To be fair, Darjeeling hasn’t come knocking with a panhandler’s intent – the industry has genuinely suffered unexpected difficulties.

Indeed, there are several reasons for the woes of the industry: A strike resulting from political agitation numbering 104 days in 2017 during peak production season was costly and buoyed the prospects of key competitors from Nepal and Kenya. With jungle overgrowth having occurred, when the gardens opened, workers (those who hadn’t left for other jobs during the hiatus) began the daunting task of clearing, cutting, pruning, and re-cultivating but that year, the weather didn’t cooperate. 2020 was shaping up to producing a stellar harvest with ideal weather for the cultivation of tea having presented that year – but Covid-19 brought lockdowns and the crop was basically a write-off. Another re-building with an even more marginalized workforce ensued.
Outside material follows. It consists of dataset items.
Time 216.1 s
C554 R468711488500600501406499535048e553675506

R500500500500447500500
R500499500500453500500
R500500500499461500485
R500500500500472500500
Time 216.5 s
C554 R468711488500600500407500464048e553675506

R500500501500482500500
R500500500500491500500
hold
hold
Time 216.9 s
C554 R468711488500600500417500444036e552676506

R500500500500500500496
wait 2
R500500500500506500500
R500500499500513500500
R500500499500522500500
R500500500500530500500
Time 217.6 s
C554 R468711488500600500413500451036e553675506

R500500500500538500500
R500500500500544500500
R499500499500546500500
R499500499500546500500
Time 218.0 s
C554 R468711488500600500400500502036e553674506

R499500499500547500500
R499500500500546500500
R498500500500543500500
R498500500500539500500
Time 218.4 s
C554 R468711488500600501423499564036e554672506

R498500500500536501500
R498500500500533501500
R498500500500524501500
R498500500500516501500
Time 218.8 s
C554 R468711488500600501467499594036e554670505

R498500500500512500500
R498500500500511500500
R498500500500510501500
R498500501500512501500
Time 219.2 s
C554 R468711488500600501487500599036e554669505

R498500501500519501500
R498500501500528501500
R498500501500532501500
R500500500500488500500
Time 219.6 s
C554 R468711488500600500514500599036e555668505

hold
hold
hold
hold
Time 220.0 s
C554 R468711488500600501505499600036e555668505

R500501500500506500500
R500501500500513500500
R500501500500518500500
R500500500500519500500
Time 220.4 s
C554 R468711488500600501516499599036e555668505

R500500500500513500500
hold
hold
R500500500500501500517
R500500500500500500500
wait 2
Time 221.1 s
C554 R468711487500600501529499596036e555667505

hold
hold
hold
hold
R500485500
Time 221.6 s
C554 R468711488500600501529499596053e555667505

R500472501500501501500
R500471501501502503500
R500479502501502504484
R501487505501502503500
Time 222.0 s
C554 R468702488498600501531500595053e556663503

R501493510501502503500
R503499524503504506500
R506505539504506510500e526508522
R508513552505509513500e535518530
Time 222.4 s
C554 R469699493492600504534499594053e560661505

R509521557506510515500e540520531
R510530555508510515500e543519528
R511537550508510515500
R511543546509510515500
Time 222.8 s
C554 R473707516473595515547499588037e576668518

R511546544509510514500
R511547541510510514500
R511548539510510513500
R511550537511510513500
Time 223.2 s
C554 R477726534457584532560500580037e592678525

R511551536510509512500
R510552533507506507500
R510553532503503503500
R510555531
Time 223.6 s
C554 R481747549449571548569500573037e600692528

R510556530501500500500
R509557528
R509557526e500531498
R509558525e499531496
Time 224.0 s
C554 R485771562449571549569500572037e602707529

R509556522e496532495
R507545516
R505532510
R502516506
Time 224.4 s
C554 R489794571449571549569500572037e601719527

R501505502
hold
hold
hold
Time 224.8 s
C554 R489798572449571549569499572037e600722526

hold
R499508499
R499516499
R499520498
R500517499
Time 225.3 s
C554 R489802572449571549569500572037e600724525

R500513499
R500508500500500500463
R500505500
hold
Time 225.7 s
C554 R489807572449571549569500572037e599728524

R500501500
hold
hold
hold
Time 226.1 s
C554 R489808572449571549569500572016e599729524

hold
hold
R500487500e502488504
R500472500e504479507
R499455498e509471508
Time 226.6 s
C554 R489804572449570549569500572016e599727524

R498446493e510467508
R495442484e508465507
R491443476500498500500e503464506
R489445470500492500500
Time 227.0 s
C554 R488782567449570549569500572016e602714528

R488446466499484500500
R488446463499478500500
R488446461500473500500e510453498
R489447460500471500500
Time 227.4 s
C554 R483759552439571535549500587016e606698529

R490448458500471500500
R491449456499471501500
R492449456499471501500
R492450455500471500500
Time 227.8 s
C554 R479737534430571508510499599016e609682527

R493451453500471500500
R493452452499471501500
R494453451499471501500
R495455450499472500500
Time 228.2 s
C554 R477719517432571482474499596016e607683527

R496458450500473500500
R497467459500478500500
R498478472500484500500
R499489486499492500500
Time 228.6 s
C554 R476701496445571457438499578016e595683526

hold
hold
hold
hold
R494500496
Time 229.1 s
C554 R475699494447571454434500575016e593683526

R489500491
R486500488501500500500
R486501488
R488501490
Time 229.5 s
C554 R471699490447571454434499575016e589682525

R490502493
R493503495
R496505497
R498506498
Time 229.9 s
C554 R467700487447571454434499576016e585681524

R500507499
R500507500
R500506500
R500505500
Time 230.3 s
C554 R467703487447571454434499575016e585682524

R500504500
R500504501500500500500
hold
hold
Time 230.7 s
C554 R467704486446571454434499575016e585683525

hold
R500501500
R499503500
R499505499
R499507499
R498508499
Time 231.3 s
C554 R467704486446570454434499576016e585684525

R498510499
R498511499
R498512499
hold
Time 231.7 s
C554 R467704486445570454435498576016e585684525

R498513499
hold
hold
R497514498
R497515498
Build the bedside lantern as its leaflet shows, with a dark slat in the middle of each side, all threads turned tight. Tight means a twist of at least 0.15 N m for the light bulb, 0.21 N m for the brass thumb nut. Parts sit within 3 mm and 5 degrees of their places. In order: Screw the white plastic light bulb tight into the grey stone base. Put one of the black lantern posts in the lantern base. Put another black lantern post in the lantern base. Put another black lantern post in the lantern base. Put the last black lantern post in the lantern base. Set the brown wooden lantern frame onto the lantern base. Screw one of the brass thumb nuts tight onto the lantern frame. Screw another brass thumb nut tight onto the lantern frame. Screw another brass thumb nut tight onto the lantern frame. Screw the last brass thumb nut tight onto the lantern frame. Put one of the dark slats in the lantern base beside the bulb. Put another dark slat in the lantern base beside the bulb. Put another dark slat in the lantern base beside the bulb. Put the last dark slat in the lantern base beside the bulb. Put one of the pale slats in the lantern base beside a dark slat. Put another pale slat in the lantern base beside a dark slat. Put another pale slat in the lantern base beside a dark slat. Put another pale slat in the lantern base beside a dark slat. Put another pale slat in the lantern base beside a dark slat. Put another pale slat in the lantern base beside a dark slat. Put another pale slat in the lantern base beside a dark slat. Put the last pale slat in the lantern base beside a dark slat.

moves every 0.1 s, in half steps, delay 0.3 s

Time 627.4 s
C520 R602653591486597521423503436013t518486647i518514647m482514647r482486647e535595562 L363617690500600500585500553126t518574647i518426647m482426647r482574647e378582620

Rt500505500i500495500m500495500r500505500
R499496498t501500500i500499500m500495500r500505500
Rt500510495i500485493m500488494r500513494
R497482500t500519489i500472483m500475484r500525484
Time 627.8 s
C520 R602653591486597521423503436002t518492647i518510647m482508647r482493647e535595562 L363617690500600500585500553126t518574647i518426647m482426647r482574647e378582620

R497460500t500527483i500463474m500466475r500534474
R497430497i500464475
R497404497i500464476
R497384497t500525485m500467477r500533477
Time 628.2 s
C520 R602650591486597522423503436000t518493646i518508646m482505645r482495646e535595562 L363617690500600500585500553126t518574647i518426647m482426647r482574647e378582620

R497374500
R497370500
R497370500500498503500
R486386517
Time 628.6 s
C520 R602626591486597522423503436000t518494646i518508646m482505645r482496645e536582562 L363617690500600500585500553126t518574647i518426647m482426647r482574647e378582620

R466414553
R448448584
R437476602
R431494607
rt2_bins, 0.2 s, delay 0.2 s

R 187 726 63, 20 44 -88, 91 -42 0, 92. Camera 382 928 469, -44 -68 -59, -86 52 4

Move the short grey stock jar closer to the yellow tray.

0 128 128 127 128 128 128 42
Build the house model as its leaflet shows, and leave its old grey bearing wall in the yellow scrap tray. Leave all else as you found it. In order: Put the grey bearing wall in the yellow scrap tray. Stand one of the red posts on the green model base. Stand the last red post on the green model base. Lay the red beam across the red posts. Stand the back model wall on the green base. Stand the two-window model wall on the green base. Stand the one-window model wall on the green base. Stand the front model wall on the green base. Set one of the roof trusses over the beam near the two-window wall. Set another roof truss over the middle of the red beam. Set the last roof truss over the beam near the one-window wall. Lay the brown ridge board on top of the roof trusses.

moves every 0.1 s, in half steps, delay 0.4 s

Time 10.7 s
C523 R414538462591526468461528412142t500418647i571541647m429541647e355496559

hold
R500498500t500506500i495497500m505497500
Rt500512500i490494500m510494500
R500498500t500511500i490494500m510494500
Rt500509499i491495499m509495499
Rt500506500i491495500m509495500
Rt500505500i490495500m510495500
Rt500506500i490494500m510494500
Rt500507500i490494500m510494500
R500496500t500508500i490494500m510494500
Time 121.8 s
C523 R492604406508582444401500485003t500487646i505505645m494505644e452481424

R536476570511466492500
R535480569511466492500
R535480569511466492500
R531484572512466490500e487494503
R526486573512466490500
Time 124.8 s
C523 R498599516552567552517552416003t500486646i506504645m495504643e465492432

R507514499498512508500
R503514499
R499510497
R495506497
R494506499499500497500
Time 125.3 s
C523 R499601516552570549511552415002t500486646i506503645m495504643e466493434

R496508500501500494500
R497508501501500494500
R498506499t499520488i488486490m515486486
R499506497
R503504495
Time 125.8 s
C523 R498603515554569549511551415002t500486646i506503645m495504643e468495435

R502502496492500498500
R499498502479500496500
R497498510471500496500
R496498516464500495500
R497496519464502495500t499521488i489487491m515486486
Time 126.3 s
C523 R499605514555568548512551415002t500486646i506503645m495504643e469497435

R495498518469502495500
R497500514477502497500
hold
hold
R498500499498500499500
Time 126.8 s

While workers’ movements, which have succeeded in changing Indian laws to provide much needed healthcare and pensions for workers – something their comrades elsewhere to not get, has driven up the cost of production significantly. Their Nepalese brethren work for a fraction of this cost and lack the protections of Indian workers. Grown in a climactically and topographically similar region, Nepalese tea (made from the same plant) carries Darjeeling-like flavour notes and astringency and can be produced far more economically than its more storied and distinguished cousin.

Moreover, over the past thirty some years, Darjeeling planters have painstakingly converted many of their gardens from conventional to organic – a meticulous and arduous process requiring much investment, checking and patience. European exports have increased as a result. However, both domestic and foreign mixing of Nepalese tea with Darjeeling leaves has brought about a new and more profitable commodity termed “Himalayan Tea.” Hence, the valued Geographic Indication (GI) tag associated with Darjeeling Tea (akin to French tagging of Champagne) has been put in jeopardy in protecting Darjeeling Tea from bastardisation.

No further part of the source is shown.